In the early days I was fortunate enough to be surrounded by positive people who had good contacts, and who saw the viability of my idea. Living in a small community filled with intelligent and well-rounded people, I wasn’t short of encouragement from them and friends, who recognised as well as I did there was a definite gap in the market. Working with a web development team in Serbia which was also recommended, I enlisted additional help from a university student on some research.

I always wanted to run my own business, and there were several reasons why I needed to embark on something new. As the only breadwinner in the house, there were mounting bills while balancing the demands of motherhood and other financial responsibilities. Cash was limited but what little I had was used carefully which I put into the business.

In the early stages, which included the development of the unique technology that underpins the service, I carved pockets of time at night and on weekends to create a strong foundation for the business. Creating something completely from scratch was like a form of healing, which is why it was and remains such a personal project.

Mulling over the idea for at least two years following the original lightbulb moment, the business was registered in 2015, with time needed for building the robust platform in order to  create a viable product. Drawing on my previous experience, I investigated overseas equivalents, financials and marketing intelligence ensuring there was a genuine need for the service in the UK. Fortunately enough I was able to share my plans with my employer at the time, who turned out to be my biggest supporters, becoming my first paying customer who purchased a NameSwitch for his ex-wife, who was getting married to someone else!
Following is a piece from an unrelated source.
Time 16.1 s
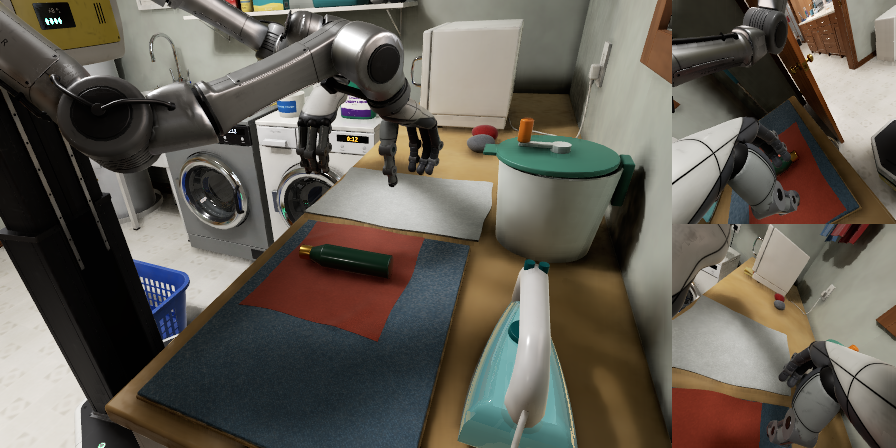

With a career in telecommunications and a degree in marketing, I was already used to hard work and having the support and encouragement from my telecoms team was extremely helpful.   

Support and coaching

Coaching was an important element of the start-up process, obtained through a wider network and some financial support from family,  with no other funding or investment being available.

The challenges

Presented with certain obstacles like all businesses are, there was a lot to juggle and at times it felt like too much but I managed to navigate the complexities involved. When Covid hit that was a huge set-back, given that our biggest target market was and still is, newly-weds. With all weddings being banned, it hit NameSwitch hard, but our saving grace were the people who used the time to change their name’s in lockdown, by doing something they previously didn’t have time for. Being 100% employed by the business by this stage, it turned into a year of survival and another big challenge.  

In 2022-2023 we concentrated on growth for NameSwitch, when me and my dedicated team were satisfied with the service, it was time to consider investment into PR, advertising and partnerships to increase brand awareness to reach the revenues that were needed.

In 2022-2024, it was forecast that 285,000 – 415,000 weddings will take place resulting from the pandemic, which has reflected well on the business in recent years. And amidst the trials and tribulations it’s proved to be both exhilarating and exhausting in equal measure.

With hindsight, there are certain things I’d have done differently, such as bringing in a partner early on to put us in a stronger position sooner, and adding more resource  to improve growth, but I know that’s all part of the steep learning curve and something to take with me to projects in the future.

Advice for aspiring entrepreneurs

For anyone contemplating their own entrepreneurial endeavours, I’d recommend to ‘one hundred percent go for it’ – but do not bet the house on it and whatever happens, embrace the journey.